The Burden of Safety
/By Don Varyu
Jan. 13, 2022
In 1970, a President not known for pro-big government policies signed into law the creation of OSHA (Occupational Safety and Health Administration). Richard Nixon responded because 14,000 American workers were dying on the job every year. The organization began protecting workers from workplace dangers posed by coal mining, asbestos, benzene and hazardous waste (among many others). It also instituted the first workers’ compensation programs.
Today, the radical conservative majority on the U.S. Supreme cast aside half a century of OSHA protections when they ruled that the President had no right to require vaccines and thus protect workers from COVID*. Many are claiming the court overstepped its role in negating the President’s directive (among the topics spelled out here in America is Over.)

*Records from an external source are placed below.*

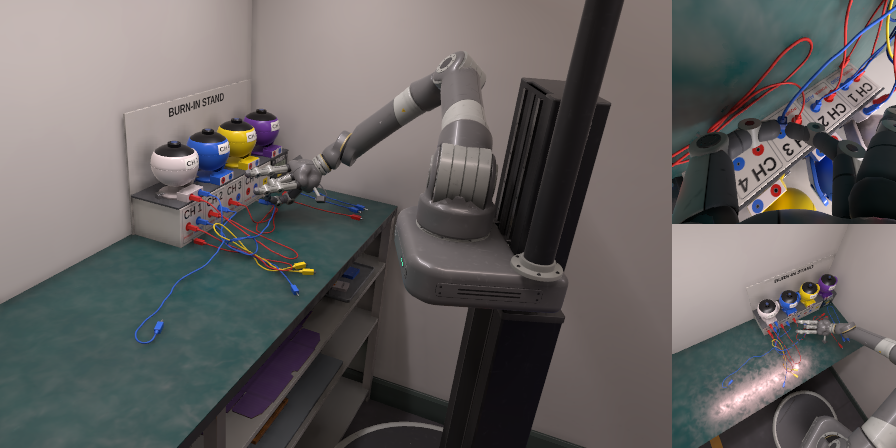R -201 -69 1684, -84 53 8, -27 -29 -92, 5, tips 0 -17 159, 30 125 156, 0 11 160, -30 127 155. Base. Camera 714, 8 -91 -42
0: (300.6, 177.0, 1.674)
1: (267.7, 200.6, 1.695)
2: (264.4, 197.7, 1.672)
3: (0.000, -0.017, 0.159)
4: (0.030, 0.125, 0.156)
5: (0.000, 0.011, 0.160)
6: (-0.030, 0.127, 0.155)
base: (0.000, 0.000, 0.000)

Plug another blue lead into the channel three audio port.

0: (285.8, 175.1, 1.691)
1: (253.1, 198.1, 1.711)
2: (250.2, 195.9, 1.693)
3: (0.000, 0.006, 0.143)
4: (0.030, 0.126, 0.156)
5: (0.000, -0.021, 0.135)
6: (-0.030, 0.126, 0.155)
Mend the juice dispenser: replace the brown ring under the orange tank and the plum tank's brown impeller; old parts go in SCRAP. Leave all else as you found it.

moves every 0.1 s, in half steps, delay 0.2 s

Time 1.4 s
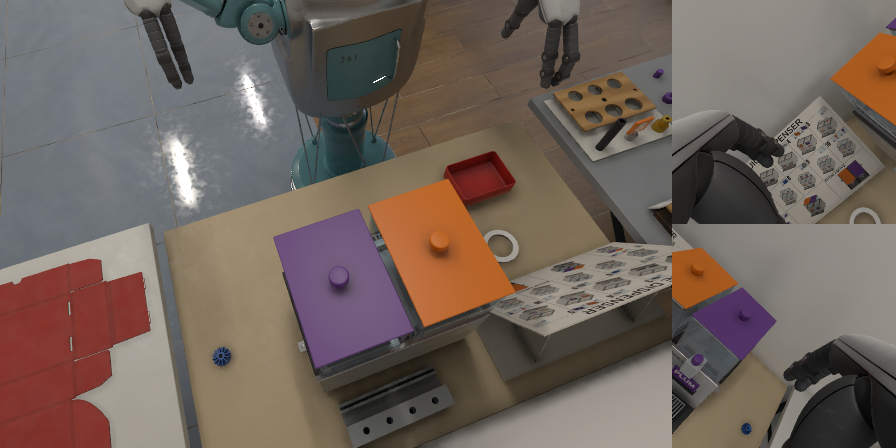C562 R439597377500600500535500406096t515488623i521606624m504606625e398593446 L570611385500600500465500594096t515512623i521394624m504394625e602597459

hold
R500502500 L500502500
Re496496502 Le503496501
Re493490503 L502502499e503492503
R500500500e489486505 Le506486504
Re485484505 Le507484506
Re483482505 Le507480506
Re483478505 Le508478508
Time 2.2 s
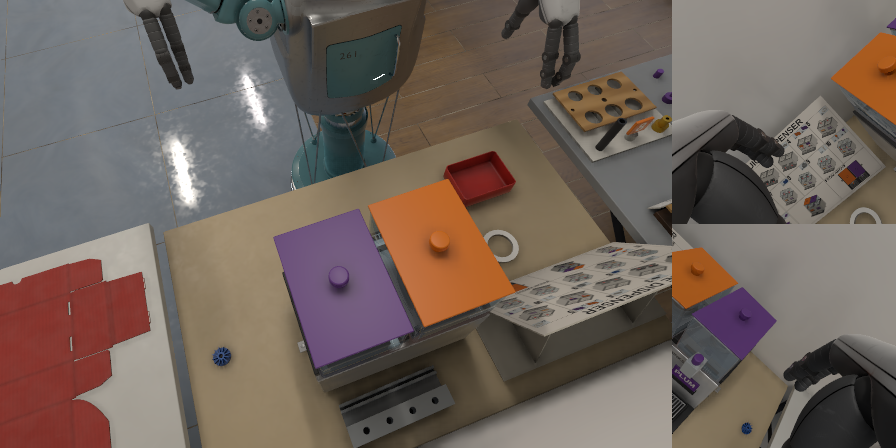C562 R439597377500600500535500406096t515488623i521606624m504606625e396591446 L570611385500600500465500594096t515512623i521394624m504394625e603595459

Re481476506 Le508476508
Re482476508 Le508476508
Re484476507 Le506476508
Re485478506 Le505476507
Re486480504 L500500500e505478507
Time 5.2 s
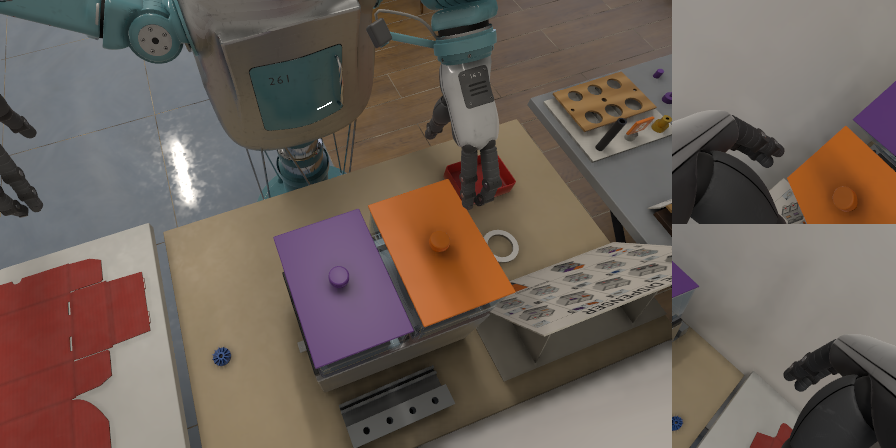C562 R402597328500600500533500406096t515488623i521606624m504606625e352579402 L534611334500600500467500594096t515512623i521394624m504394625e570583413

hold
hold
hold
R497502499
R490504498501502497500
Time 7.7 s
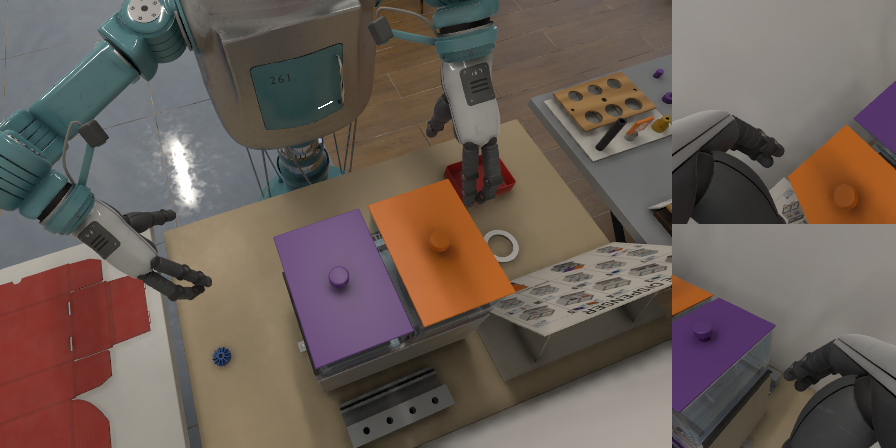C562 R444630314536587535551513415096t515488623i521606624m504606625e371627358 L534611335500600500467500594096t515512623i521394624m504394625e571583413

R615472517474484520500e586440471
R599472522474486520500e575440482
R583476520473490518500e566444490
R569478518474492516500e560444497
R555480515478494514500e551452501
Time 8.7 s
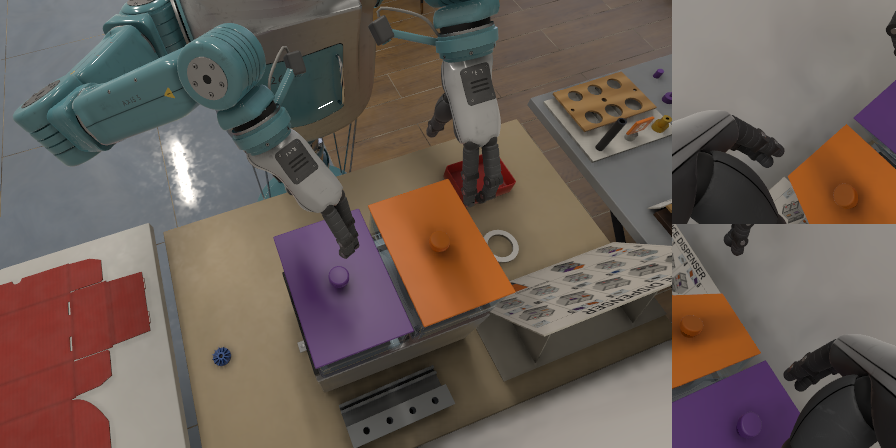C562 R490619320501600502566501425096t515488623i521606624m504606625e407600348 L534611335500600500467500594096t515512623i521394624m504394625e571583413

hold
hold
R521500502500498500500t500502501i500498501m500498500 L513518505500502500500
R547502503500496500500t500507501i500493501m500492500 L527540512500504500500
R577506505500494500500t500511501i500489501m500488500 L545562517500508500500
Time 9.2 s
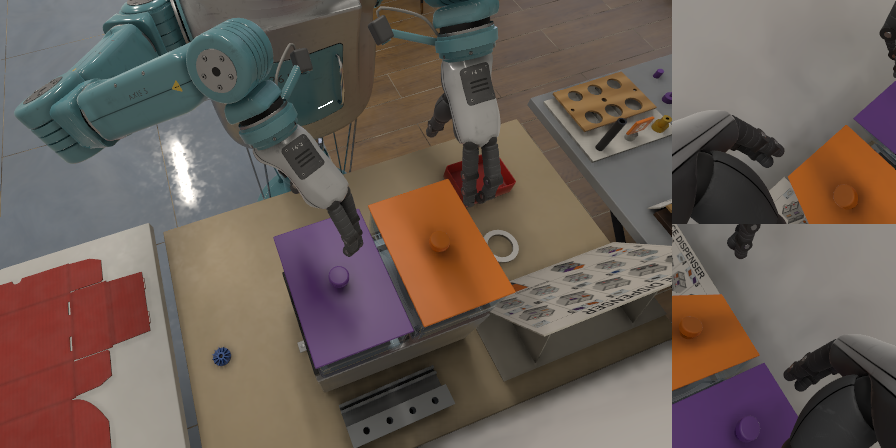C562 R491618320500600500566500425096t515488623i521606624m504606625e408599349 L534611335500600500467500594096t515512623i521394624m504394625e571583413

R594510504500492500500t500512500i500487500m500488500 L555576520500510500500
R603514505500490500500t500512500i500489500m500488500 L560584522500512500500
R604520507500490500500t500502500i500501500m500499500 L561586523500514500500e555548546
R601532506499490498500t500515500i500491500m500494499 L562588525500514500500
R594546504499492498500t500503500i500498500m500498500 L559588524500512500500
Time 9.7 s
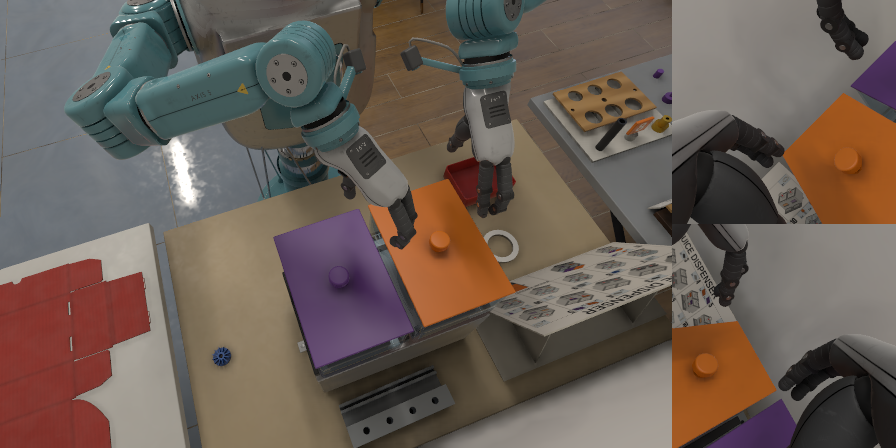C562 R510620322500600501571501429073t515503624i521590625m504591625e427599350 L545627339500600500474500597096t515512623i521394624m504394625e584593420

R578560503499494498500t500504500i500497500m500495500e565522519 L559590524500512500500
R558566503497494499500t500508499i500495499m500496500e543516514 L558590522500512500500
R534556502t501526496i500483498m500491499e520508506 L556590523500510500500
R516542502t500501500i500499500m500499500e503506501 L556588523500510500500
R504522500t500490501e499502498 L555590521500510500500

But even if you accept its authority, it is impossible to ignore the inherent hypocrisy in the ruling. The court DID agree that such vaccine mandates would stand for health care workers. How does this make sense? Is it just because those doctors and nurses shouldn’t be able to transmit the virus to patients? What about the patients who pose the same threat to them? Extend that thinking, and you’d be just as consistent saying that patients should not be admitted to hospitals without proof of vaccination.
But there’s a much larger issue here: control of the virus itself. There’s no evidence that the overwhelming threat posed by COVID played a meaningful part in the votes of those six justices. So, to be helpful, I will include the following statistics:
U.S. DEATHS FROM…
…Pearl Harbor attack: 2,335
…9/11: 2,977
…World War II: 407,300
…Civil War: 620,000
…COVID: 833,016 (and counting)
Whose interests are those six Supreme Court justices protecting?